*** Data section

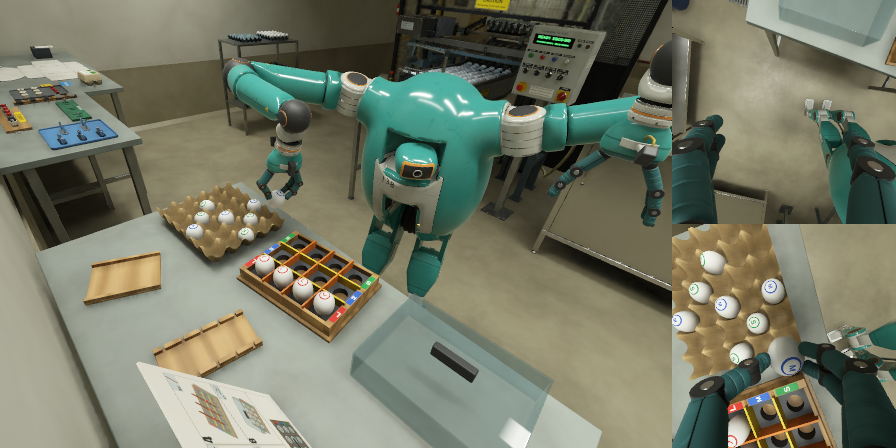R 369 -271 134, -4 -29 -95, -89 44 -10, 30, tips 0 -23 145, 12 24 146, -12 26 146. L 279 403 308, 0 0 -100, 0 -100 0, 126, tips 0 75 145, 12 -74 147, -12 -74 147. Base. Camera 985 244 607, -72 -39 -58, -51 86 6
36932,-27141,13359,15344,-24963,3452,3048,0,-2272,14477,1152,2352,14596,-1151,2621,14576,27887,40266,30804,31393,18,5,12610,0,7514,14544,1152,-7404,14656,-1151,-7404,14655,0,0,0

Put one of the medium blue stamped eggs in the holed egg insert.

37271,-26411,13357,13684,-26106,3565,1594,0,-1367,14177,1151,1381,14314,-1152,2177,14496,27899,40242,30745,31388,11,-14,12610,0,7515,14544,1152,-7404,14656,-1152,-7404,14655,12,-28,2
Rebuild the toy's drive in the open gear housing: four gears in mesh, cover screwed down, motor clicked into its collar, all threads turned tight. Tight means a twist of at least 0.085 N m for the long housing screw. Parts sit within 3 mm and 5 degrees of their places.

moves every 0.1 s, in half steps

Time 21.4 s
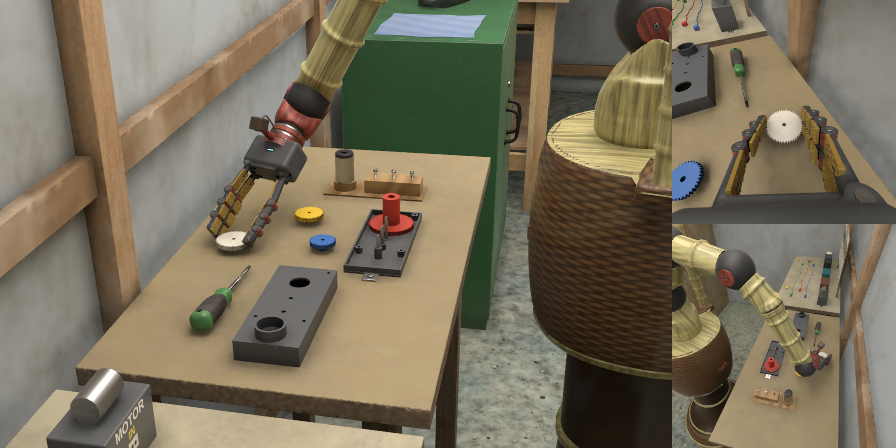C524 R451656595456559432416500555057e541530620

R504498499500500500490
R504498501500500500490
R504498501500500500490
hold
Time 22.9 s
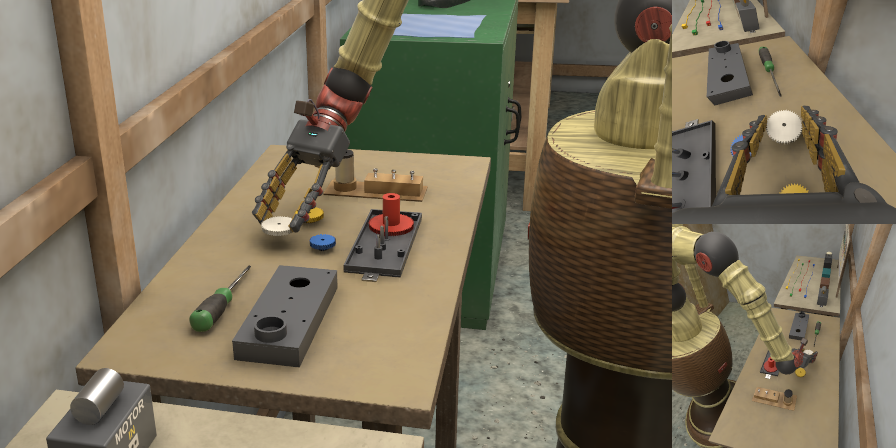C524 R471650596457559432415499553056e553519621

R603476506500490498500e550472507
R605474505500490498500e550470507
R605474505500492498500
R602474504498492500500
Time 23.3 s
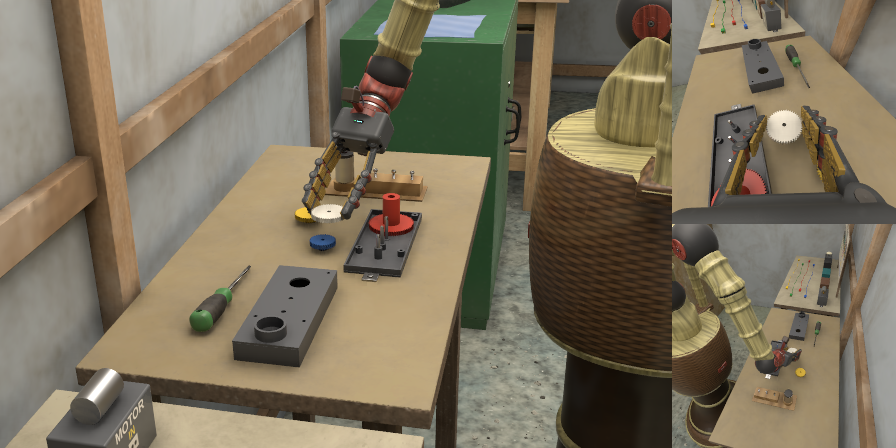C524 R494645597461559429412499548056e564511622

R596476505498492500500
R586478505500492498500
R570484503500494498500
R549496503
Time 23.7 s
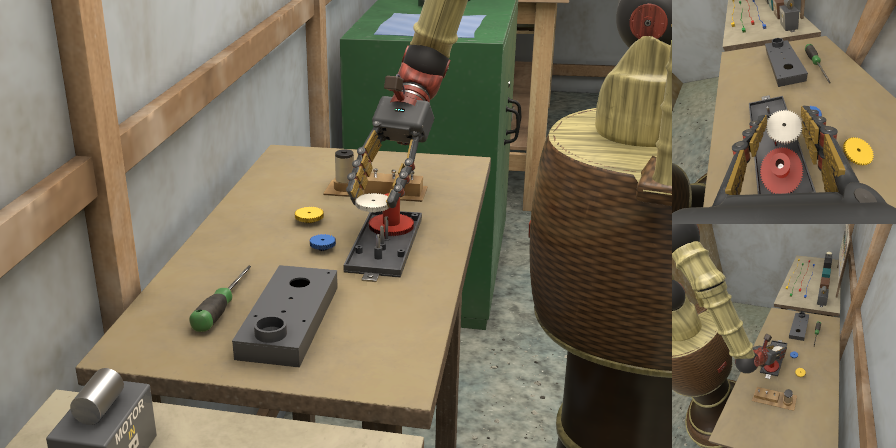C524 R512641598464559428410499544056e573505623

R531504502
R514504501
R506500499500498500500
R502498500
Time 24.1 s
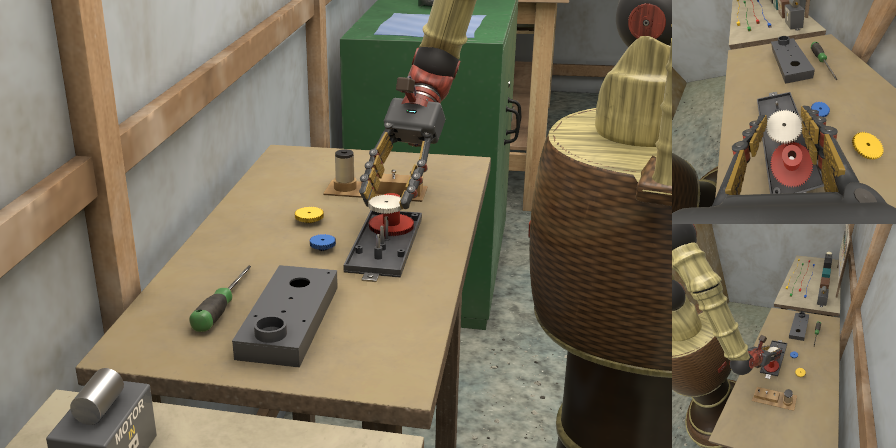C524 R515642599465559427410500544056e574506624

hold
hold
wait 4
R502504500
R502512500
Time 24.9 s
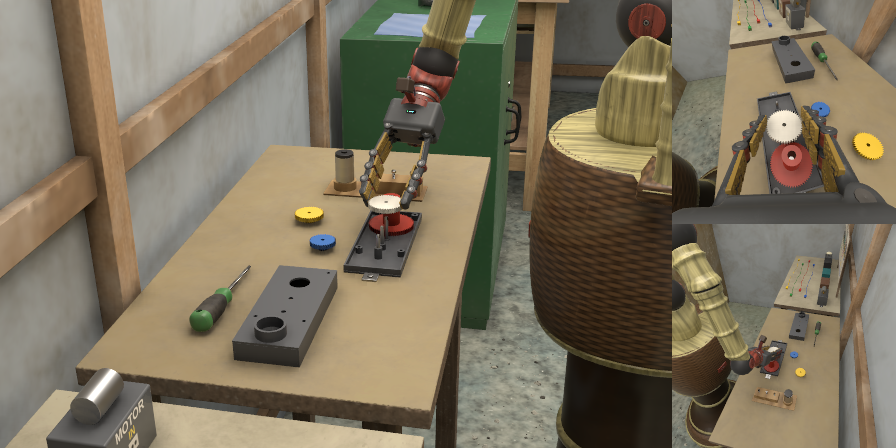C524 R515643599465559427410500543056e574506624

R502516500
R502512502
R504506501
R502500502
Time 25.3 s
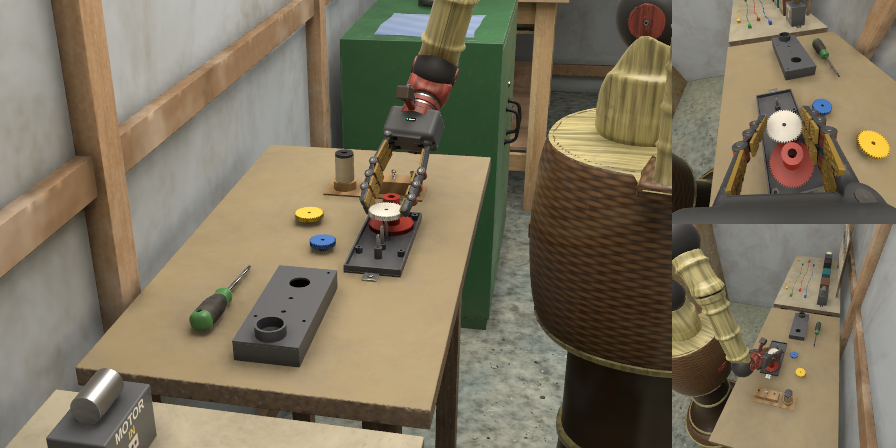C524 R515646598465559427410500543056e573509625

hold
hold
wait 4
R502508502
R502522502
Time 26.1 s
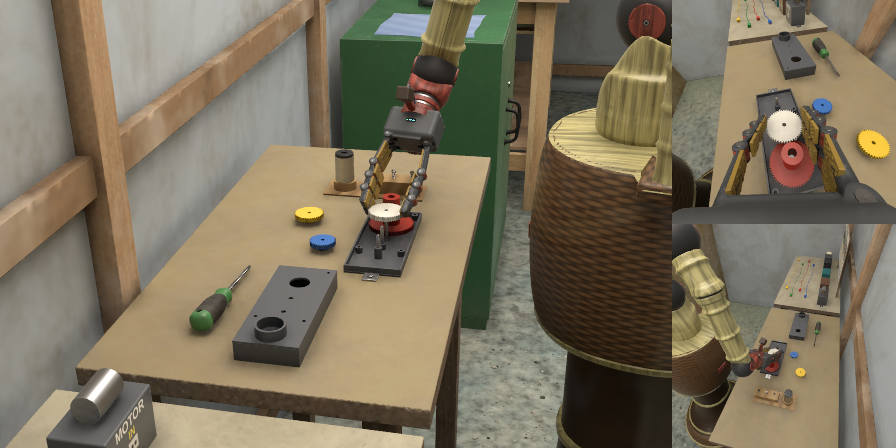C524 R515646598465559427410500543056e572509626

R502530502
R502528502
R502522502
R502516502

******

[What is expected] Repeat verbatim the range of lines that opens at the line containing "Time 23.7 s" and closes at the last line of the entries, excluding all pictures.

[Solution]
Time 23.7 s
C524 R512641598464559428410499544056e573505623

R531504502
R514504501
R506500499500498500500
R502498500
Time 24.1 s
C524 R515642599465559427410500544056e574506624

hold
hold
wait 4
R502504500
R502512500
Time 24.9 s
C524 R515643599465559427410500543056e574506624

R502516500
R502512502
R504506501
R502500502
Time 25.3 s
C524 R515646598465559427410500543056e573509625

hold
hold
wait 4
R502508502
R502522502
Time 26.1 s
C524 R515646598465559427410500543056e572509626

R502530502
R502528502
R502522502
R502516502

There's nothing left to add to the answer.